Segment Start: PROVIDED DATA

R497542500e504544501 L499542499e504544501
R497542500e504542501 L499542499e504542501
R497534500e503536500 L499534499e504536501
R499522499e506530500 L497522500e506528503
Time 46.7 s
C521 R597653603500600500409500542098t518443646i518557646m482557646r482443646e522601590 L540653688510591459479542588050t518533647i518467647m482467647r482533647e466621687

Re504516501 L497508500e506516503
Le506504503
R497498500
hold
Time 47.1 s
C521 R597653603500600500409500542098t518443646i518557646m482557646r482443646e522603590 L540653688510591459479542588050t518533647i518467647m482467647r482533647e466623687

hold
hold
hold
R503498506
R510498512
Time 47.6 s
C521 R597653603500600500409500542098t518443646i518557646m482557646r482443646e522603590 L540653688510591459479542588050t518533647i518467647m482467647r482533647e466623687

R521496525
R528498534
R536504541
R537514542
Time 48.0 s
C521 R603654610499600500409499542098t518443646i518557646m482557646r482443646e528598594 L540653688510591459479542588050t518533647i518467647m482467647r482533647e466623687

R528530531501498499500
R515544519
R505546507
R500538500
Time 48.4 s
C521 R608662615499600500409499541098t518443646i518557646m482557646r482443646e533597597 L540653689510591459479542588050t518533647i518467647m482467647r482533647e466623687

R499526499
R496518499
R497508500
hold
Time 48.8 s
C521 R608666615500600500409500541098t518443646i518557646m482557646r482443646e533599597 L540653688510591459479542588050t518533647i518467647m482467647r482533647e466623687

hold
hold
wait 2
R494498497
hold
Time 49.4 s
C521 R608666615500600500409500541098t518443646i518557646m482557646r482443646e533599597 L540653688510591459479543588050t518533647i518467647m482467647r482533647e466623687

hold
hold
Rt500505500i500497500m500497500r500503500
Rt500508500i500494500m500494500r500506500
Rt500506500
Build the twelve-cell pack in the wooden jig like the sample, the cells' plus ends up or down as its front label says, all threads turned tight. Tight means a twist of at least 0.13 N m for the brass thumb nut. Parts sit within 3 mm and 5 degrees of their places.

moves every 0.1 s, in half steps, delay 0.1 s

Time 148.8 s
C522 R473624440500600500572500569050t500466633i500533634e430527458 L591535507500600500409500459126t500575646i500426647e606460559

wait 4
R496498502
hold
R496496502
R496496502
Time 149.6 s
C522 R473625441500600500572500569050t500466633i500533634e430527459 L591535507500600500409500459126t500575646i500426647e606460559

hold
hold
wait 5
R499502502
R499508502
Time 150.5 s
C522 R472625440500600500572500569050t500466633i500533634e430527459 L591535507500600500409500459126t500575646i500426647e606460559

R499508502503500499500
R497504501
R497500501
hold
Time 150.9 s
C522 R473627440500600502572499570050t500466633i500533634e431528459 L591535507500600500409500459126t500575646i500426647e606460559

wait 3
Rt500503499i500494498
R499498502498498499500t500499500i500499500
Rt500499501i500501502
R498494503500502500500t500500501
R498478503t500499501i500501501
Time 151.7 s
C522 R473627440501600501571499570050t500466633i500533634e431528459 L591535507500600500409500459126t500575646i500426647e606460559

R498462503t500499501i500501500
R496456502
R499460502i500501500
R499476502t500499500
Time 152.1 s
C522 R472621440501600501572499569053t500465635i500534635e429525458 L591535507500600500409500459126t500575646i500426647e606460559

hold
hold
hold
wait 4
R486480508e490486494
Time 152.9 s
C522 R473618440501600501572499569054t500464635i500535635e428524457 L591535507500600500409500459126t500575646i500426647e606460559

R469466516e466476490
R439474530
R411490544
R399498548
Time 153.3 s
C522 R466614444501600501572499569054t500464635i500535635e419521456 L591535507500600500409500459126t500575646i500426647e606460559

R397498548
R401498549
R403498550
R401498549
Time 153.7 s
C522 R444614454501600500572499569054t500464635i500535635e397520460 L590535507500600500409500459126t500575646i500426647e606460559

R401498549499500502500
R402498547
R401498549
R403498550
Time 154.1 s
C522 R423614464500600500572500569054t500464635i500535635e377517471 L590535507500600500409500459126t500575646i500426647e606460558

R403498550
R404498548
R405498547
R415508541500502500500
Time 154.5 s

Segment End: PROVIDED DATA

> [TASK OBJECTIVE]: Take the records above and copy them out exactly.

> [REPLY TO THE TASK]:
R497542500e504544501 L499542499e504544501
R497542500e504542501 L499542499e504542501
R497534500e503536500 L499534499e504536501
R499522499e506530500 L497522500e506528503
Time 46.7 s
C521 R597653603500600500409500542098t518443646i518557646m482557646r482443646e522601590 L540653688510591459479542588050t518533647i518467647m482467647r482533647e466621687

Re504516501 L497508500e506516503
Le506504503
R497498500
hold
Time 47.1 s
C521 R597653603500600500409500542098t518443646i518557646m482557646r482443646e522603590 L540653688510591459479542588050t518533647i518467647m482467647r482533647e466623687

hold
hold
hold
R503498506
R510498512
Time 47.6 s
C521 R597653603500600500409500542098t518443646i518557646m482557646r482443646e522603590 L540653688510591459479542588050t518533647i518467647m482467647r482533647e466623687

R521496525
R528498534
R536504541
R537514542
Time 48.0 s
C521 R603654610499600500409499542098t518443646i518557646m482557646r482443646e528598594 L540653688510591459479542588050t518533647i518467647m482467647r482533647e466623687

R528530531501498499500
R515544519
R505546507
R500538500
Time 48.4 s
C521 R608662615499600500409499541098t518443646i518557646m482557646r482443646e533597597 L540653689510591459479542588050t518533647i518467647m482467647r482533647e466623687

R499526499
R496518499
R497508500
hold
Time 48.8 s
C521 R608666615500600500409500541098t518443646i518557646m482557646r482443646e533599597 L540653688510591459479542588050t518533647i518467647m482467647r482533647e466623687

hold
hold
wait 2
R494498497
hold
Time 49.4 s
C521 R608666615500600500409500541098t518443646i518557646m482557646r482443646e533599597 L540653688510591459479543588050t518533647i518467647m482467647r482533647e466623687

hold
hold
Rt500505500i500497500m500497500r500503500
Rt500508500i500494500m500494500r500506500
Rt500506500
Build the twelve-cell pack in the wooden jig like the sample, the cells' plus ends up or down as its front label says, all threads turned tight. Tight means a twist of at least 0.13 N m for the brass thumb nut. Parts sit within 3 mm and 5 degrees of their places.

moves every 0.1 s, in half steps, delay 0.1 s

Time 148.8 s
C522 R473624440500600500572500569050t500466633i500533634e430527458 L591535507500600500409500459126t500575646i500426647e606460559

wait 4
R496498502
hold
R496496502
R496496502
Time 149.6 s
C522 R473625441500600500572500569050t500466633i500533634e430527459 L591535507500600500409500459126t500575646i500426647e606460559

hold
hold
wait 5
R499502502
R499508502
Time 150.5 s
C522 R472625440500600500572500569050t500466633i500533634e430527459 L591535507500600500409500459126t500575646i500426647e606460559

R499508502503500499500
R497504501
R497500501
hold
Time 150.9 s
C522 R473627440500600502572499570050t500466633i500533634e431528459 L591535507500600500409500459126t500575646i500426647e606460559

wait 3
Rt500503499i500494498
R499498502498498499500t500499500i500499500
Rt500499501i500501502
R498494503500502500500t500500501
R498478503t500499501i500501501
Time 151.7 s
C522 R473627440501600501571499570050t500466633i500533634e431528459 L591535507500600500409500459126t500575646i500426647e606460559

R498462503t500499501i500501500
R496456502
R499460502i500501500
R499476502t500499500
Time 152.1 s
C522 R472621440501600501572499569053t500465635i500534635e429525458 L591535507500600500409500459126t500575646i500426647e606460559

hold
hold
hold
wait 4
R486480508e490486494
Time 152.9 s
C522 R473618440501600501572499569054t500464635i500535635e428524457 L591535507500600500409500459126t500575646i500426647e606460559

R469466516e466476490
R439474530
R411490544
R399498548
Time 153.3 s
C522 R466614444501600501572499569054t500464635i500535635e419521456 L591535507500600500409500459126t500575646i500426647e606460559

R397498548
R401498549
R403498550
R401498549
Time 153.7 s
C522 R444614454501600500572499569054t500464635i500535635e397520460 L590535507500600500409500459126t500575646i500426647e606460559

R401498549499500502500
R402498547
R401498549
R403498550
Time 154.1 s
C522 R423614464500600500572500569054t500464635i500535635e377517471 L590535507500600500409500459126t500575646i500426647e606460558

R403498550
R404498548
R405498547
R415508541500502500500
Time 154.5 s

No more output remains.